次は図案室。要するにデザイン部屋だ。方眼紙の上に点で細かい指定をして作成するもの。方眼紙なんて,なつかしい言葉を聞いたが,最小単位は1mm×1mmだから根気がいるだろう。その最小単位の点の集合で一つの模様を完成させるのだが,最近はパソコンという文明の利器が取って代わっているらしい。案内される順番に書いているが,当然ここが一番最初の行程である。
その次の行程になるのが,締・加工。男性が4人並んではたおり機に向かって作業している。詳細は私自身が専門家でないのと,ガイドが早口で聞き取れなかったので(後で聞き返すのも何だったし)書けないが,縦糸は絹,横糸は綿を使用し,白い絣織物を作るそうだ。綿の横糸は,縦の絹糸をしっかり固定するためのものなので,力のある男性の作業になるそうだ。またデザイン用に絹糸を染色するのもここでの作業になる。
その後,案内されるのは手織り部屋。こっちは女性ばかり5人。ここでさっきから案内している男性が姿を消してしまう。はて,どうするのかと思っていると,女性のうちの1人(50代だろう)が私を手招きして,はた織機の横に案内してくれる。

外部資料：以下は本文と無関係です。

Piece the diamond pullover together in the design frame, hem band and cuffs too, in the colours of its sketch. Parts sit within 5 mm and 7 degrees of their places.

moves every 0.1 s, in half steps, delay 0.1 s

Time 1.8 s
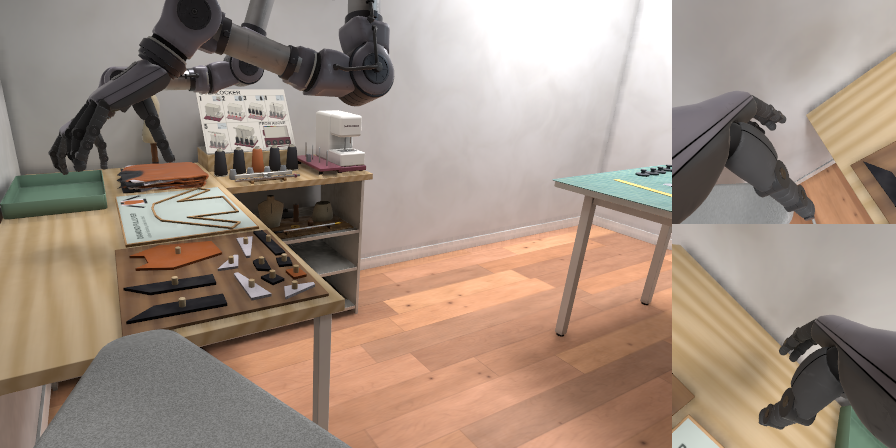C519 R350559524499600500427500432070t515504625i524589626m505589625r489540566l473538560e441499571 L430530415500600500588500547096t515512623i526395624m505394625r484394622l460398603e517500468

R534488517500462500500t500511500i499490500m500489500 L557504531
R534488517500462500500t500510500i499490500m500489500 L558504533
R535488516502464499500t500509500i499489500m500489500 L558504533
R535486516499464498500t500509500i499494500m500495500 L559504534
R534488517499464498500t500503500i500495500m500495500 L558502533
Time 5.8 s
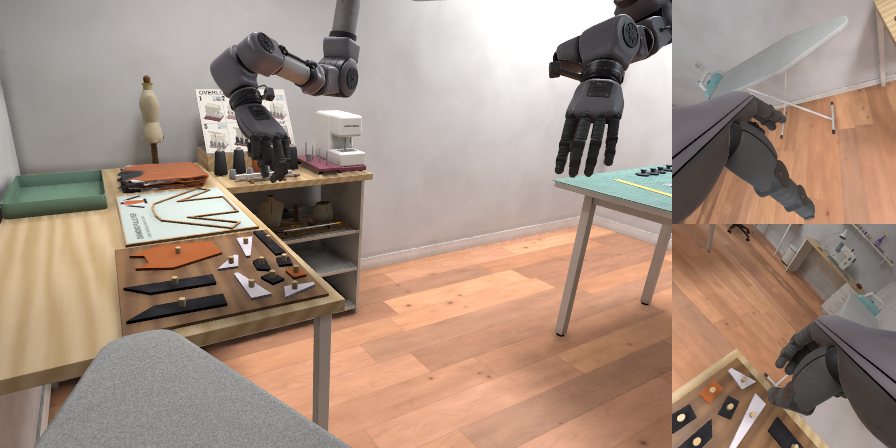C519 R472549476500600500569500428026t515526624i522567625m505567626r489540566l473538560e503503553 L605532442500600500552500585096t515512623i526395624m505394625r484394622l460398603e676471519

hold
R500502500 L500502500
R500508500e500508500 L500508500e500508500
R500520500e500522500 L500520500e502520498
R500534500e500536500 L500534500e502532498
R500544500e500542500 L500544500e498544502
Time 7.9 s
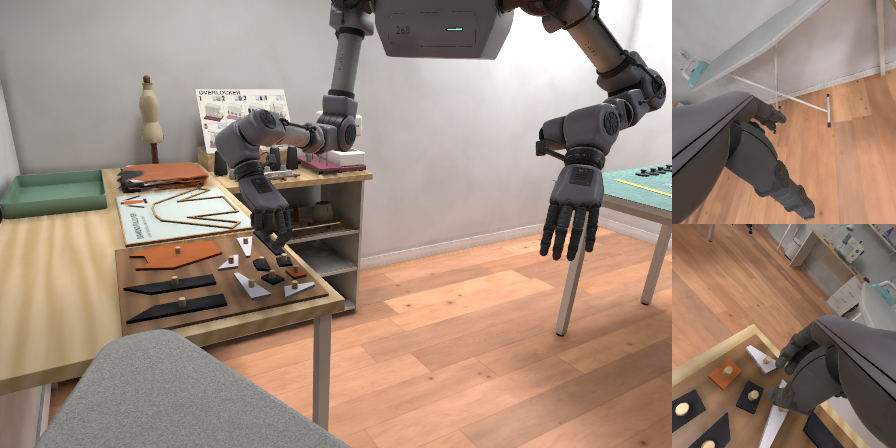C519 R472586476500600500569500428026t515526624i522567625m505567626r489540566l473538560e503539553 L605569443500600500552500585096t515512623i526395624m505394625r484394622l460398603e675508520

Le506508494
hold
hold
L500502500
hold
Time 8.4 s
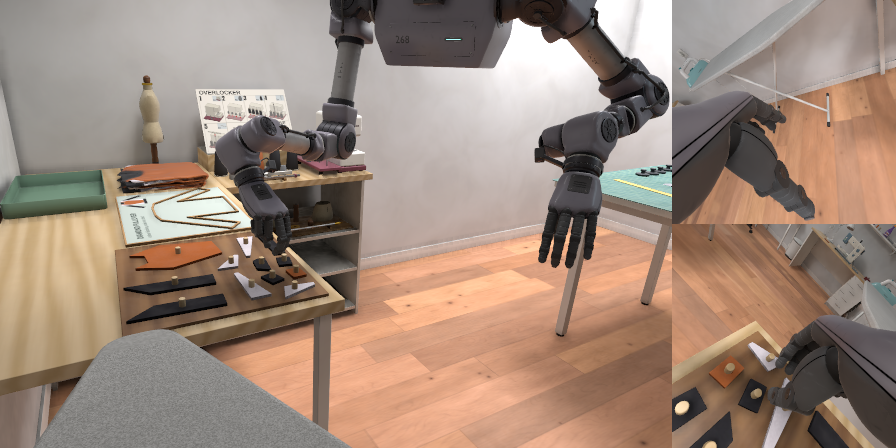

聞けば,一反(長さ10.6m×幅34cm)を織り上げるのに40日もかかるという。ベースとなっている縦糸だけの濃紺の織物に,デザイン用に染色された糸を横に差し込んで織り上げて行く。デザイン通りにやるわけだから,1ミリ単位での手先の機用さと根気が必要となる。こういうのは女性の仕事らしい。

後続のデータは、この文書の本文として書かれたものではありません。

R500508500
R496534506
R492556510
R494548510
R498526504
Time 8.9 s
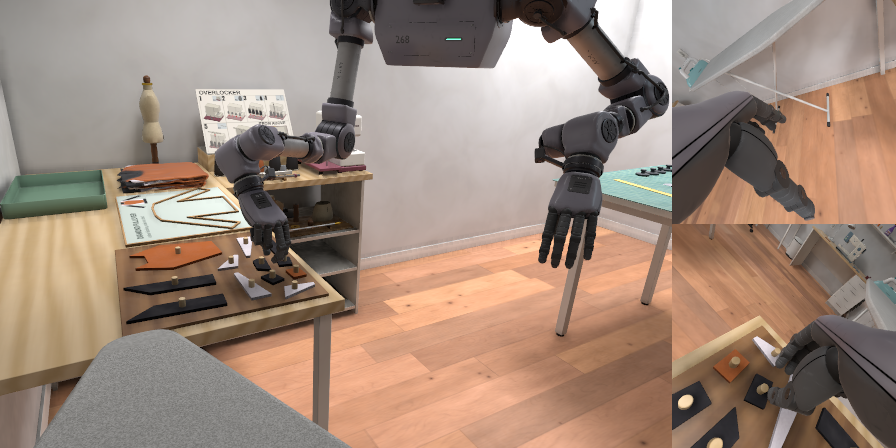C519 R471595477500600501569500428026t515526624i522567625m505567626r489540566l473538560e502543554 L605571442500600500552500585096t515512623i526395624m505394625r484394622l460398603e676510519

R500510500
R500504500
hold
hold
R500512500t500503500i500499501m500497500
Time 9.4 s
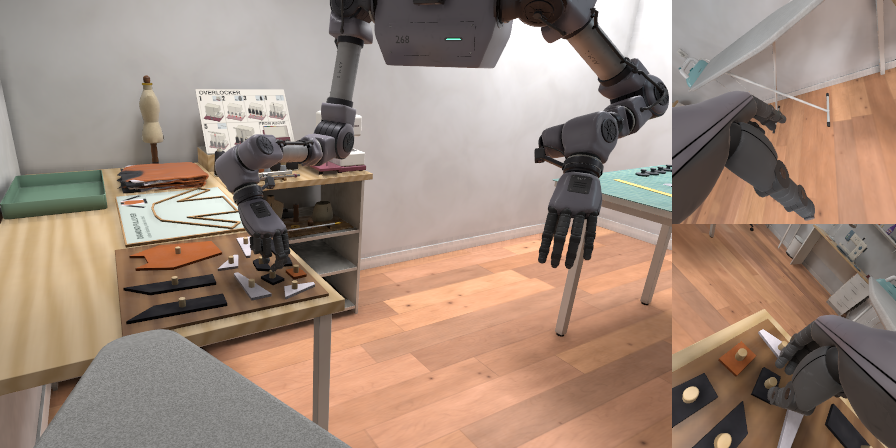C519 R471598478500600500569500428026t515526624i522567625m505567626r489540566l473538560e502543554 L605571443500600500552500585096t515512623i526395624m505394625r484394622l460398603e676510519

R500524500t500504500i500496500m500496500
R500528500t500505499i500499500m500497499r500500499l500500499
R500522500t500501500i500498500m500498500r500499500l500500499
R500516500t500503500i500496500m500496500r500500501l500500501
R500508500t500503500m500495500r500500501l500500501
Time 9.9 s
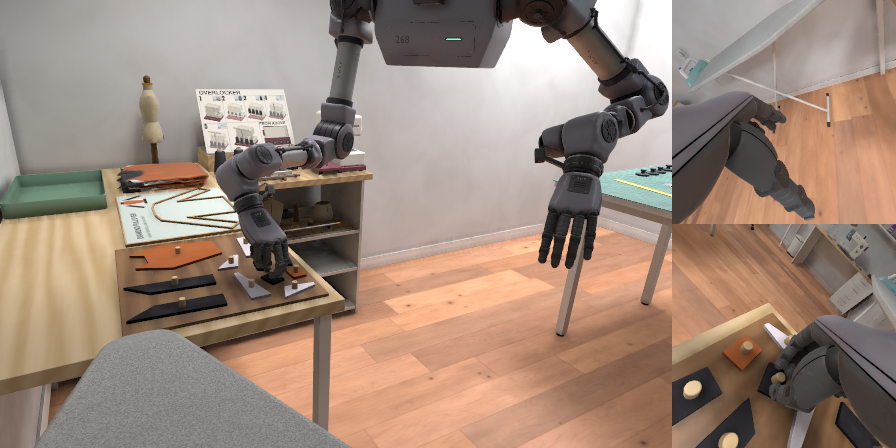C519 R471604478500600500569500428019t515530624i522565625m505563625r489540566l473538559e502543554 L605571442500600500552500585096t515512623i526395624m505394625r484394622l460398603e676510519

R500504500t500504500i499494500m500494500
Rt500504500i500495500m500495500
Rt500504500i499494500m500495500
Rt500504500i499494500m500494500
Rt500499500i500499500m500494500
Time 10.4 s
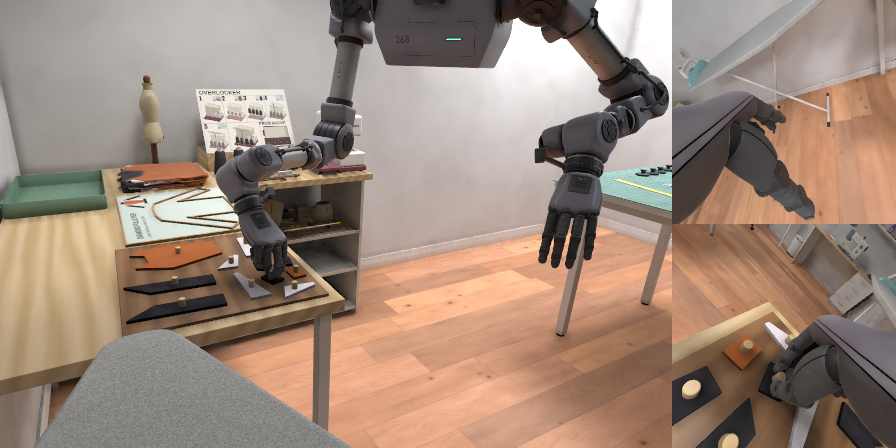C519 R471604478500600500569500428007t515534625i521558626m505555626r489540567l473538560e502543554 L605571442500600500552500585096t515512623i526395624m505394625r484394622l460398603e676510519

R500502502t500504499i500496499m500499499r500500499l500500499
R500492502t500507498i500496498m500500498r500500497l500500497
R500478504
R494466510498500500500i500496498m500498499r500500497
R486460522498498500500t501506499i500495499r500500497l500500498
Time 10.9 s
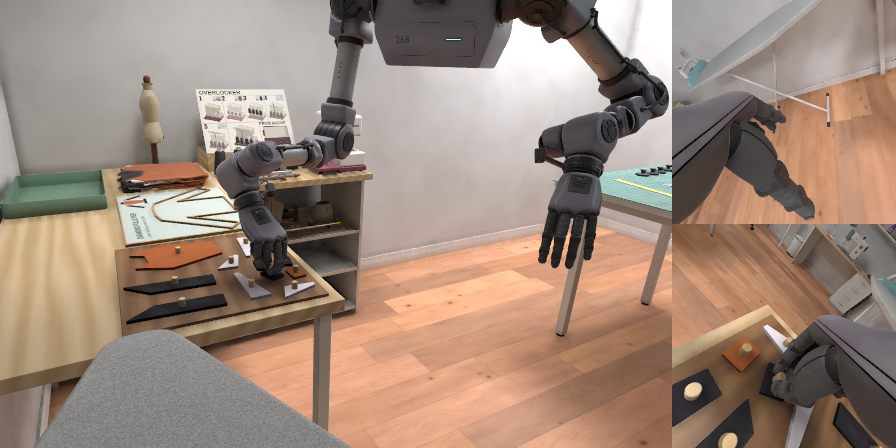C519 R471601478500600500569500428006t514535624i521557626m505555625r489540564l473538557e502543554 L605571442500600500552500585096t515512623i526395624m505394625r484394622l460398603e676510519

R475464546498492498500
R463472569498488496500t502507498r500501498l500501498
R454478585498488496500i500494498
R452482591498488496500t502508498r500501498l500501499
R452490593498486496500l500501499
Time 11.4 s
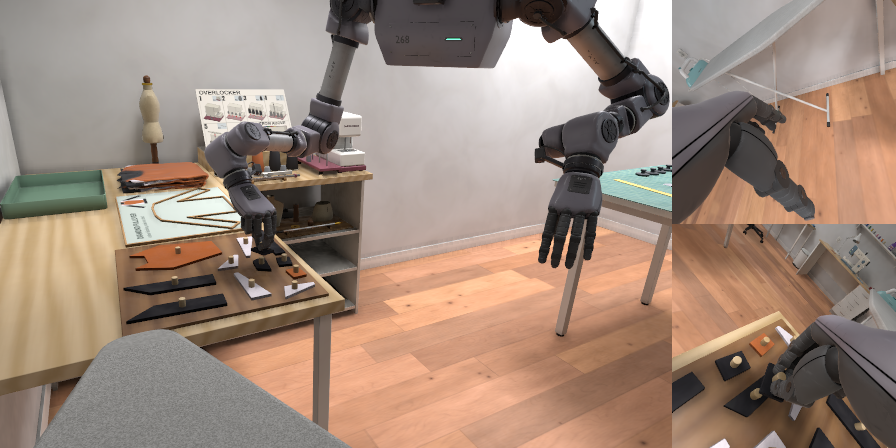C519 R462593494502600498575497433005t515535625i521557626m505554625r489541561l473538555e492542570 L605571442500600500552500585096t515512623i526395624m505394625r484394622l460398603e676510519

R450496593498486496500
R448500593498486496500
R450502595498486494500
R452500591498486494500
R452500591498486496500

デザインに根気がいるとは書いたが,パソコンがいざとなればやってくれる。ところが手織りはその名の通り人の手。で,しかも絹糸は湿気で収縮するもののようだ。せっかく糸を正確に織り込んでも,微妙にズレが生じてしまう。微妙なズレも,放って先に進むと取り返しがつかなくなるわけだから,デザイン指定と照合して,気づいた時点でそれを修正しなくてはならない。それが終わってようやく先に進める。これは聞きそびれてしまったが,「今日はここまで終わらせる」というスケジュールがあったとしたら,やっかいな絹糸の収縮のせいで,夜遅くまでいわゆる「残業をする」こともあるのだろう。そんな一進一退がここでは繰り広げられるのだ。

行程説明はここで終わり。次は高倉に案内される。高さは4mくらい。三角の藁葺き屋根を細い丸太数本で支える。その藁葺き屋根の中が屋根裏部屋の雰囲気で,そこにいろんなものを収めるのだ。ここの支柱は,2mほどの長さ×直径20cmほどの4本の柱で支えていて,日本史にも出てくるのでご存知だと思う「ねずみ返し」もついている。倉に上がるには,支柱と同じくらいのサイズの丸太で,等間隔でV字型に切り込みが入っている,笛みたいな形のものに足をかける。V字に平行ではつま先がちょっとしか入らないから,直角に足の側面をひっかけて,もう一方の足をクロスさせる格好で上り下りするのだ。組立方式は,前回述べた奄美の民家と同様,木に木を差し込む方式。万一,雨風で壊れても組立が容易なのだという。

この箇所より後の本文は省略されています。